José Fernández fue mucho más allá de lo que hizo en el montículo. Encarnaba eso que llaman «el sueño americano», la historia real de un joven inmigrante cubano, que llegó a Estados Unidos luego de cuatro intentos de escapar de la dictadura castrista, quien en la última travesía salvó la vida a su madre, que cayó al mar y con solo 16 años, aferrado al béisbol que le enseñó a jugar y amar su adorada abuelita, comenzó a escribir una de las leyendas más hermosas que podamos leer, de una vida que nos impactó a todos.
Jackie Robinson dejó para siempre una frase que involucra muchas cosas: «Una vida no es importante, sino por el impacto que causa en otras vidas».
Bueno, Joseíto nos tocó a todos con su magnetismo, alegría y talento, fue mucho más que una estrella.
José Fernández es el gran ejemplo para los jóvenes, la prueba de que con trabajo, disciplina, apoyo de la familia, humildad, tesón e inteligencia para aprovechar las oportunidades, es posible hacer realidad cualquier sueño. Demostró que la vida hay que disfrutarla y que ese disfrute pasa por ser solidario, por no olvidar de dónde venimos sin perder el foco en la meta que queremos alcanzar, como decía Tony Gwynn «jugar duro y divertirse».
Cuando hablo con mis hijos, absolutamente adoloridos, como si hubiesen perdido a un amigo cercano, solo puedo agradecer su existencia, porque sus lecciones de vida, lo sé, ya son importantes para ellos y para todos los muchachos que encontraron en Joseíto a un ídolo de verdad, sin capa ni armas letales.
A los cubanos especialmente les digo, que solo puede ser esperanzador, saber que después de tantos años de perversa dictadura, de Santa Clara, Cuba, haya salido un ser tan noble, con valores, ciudadano ejemplar y sin rencores, a pesar de lo vivido y sufrido.

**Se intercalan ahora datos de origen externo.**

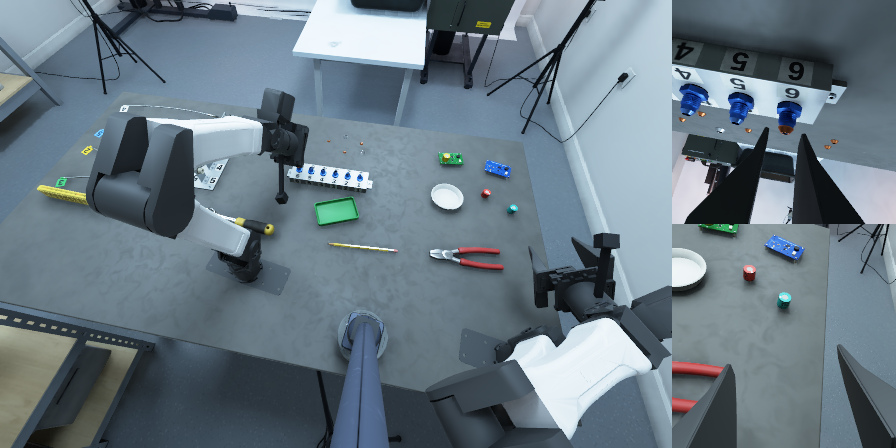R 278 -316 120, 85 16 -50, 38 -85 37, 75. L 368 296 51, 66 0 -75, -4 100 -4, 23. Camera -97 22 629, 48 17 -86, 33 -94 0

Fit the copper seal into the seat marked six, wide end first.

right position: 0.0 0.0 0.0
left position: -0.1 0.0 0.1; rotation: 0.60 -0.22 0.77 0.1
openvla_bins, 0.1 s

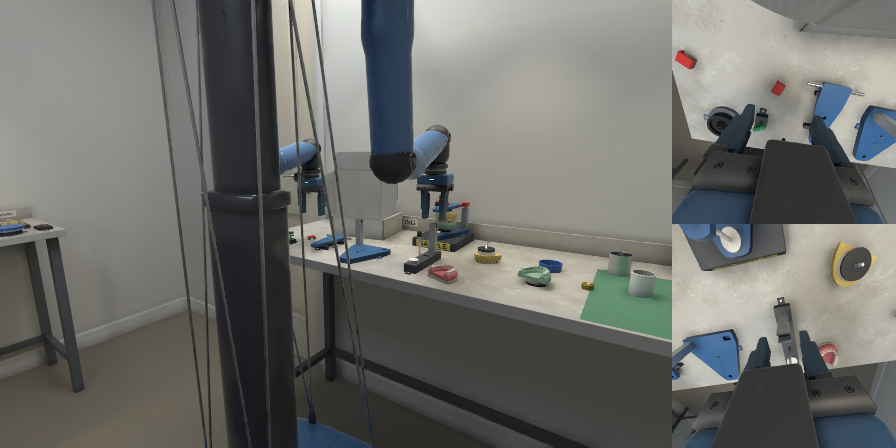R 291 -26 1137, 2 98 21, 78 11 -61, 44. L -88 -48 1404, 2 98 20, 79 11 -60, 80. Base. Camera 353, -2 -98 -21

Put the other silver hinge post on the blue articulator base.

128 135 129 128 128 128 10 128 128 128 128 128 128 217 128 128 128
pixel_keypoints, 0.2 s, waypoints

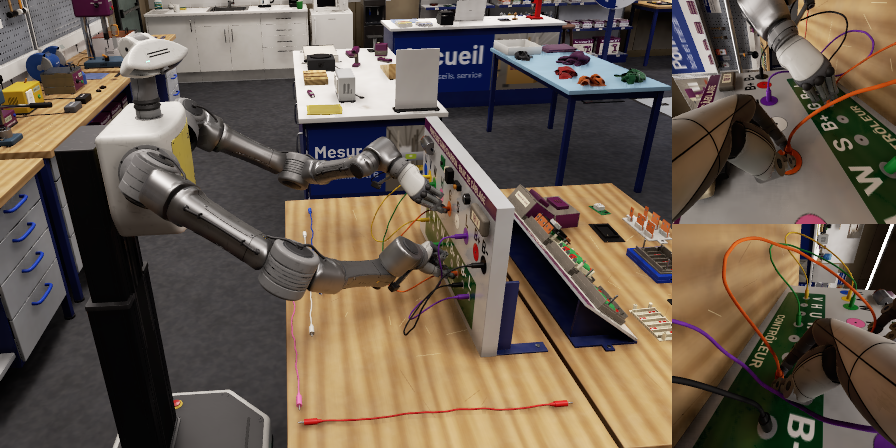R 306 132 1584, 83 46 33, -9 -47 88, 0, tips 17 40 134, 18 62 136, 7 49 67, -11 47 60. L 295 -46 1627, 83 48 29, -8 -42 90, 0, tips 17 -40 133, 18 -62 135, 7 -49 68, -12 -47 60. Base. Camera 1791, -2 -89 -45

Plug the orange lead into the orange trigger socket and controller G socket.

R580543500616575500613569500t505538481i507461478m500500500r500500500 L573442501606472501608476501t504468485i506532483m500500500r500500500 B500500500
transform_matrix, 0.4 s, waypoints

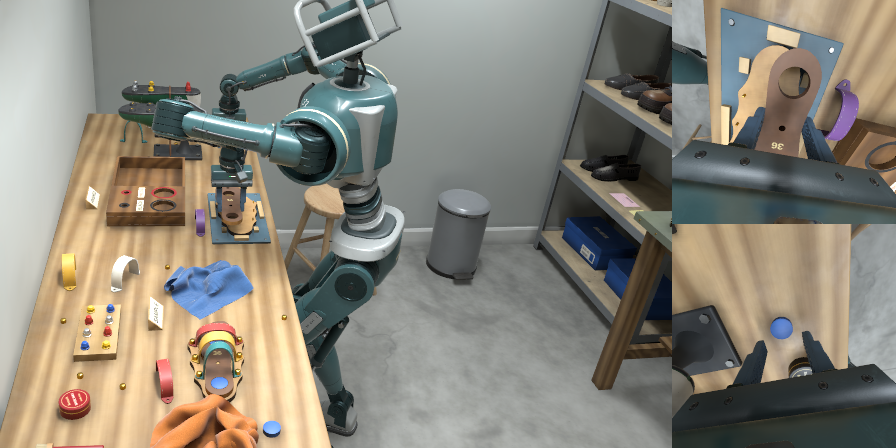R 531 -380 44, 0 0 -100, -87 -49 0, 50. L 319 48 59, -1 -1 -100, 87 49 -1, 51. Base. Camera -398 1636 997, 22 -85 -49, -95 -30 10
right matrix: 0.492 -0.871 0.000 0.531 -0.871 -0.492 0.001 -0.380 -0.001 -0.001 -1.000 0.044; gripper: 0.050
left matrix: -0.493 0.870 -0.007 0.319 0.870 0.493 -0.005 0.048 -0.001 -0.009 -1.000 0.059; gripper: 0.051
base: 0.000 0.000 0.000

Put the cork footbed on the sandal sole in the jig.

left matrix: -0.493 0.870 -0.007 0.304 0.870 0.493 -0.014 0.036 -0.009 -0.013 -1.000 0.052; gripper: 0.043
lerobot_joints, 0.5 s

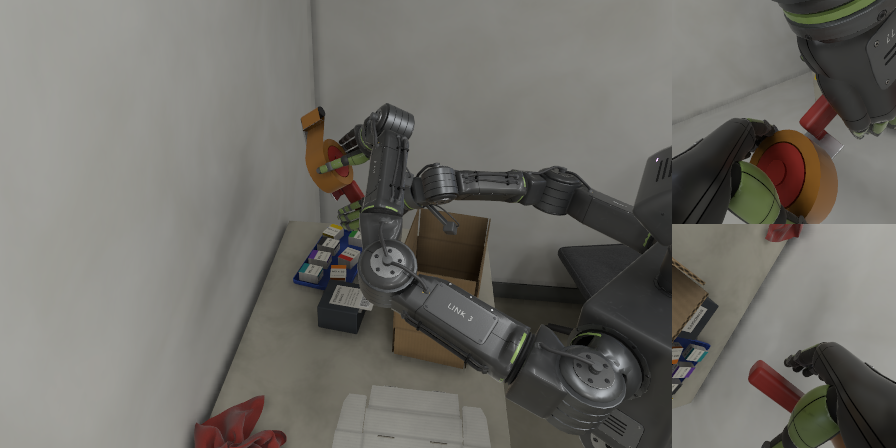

Por las redes corren diversos videos de escenas de su vida: su primer juego de 14 ponches en su año de novato, el día que los Marlins le dieron la sorpresa de traerle a su abuelita, la persona que más amó en su vida «su todo», como él decía, sus visitas a hospitales, y escuelas, atenciones a fanáticos y compañeros de equipo, el boleto al Big Papi en el Juego de Estrellas de San Diego y el adiós que le dieron el domingo en todos los parques y este lunes, cuando todos volvimos a la Pequeña Habana a aupar a los Marlins, como a él le habría gustado, y también a acompañarlos y a acompañarnos, porque todos perdimos a un ser muy querido, que se instaló en nuestros corazones y a quien siempre honraremos agradecidos, porque su vida nos impactó para bien.
El mar lo trajo de Cuba y en el mar dijo adiós sin despedirse, porque la verdad es que José Fernández, hijo, amigo y hermano de todos, no se irá nunca.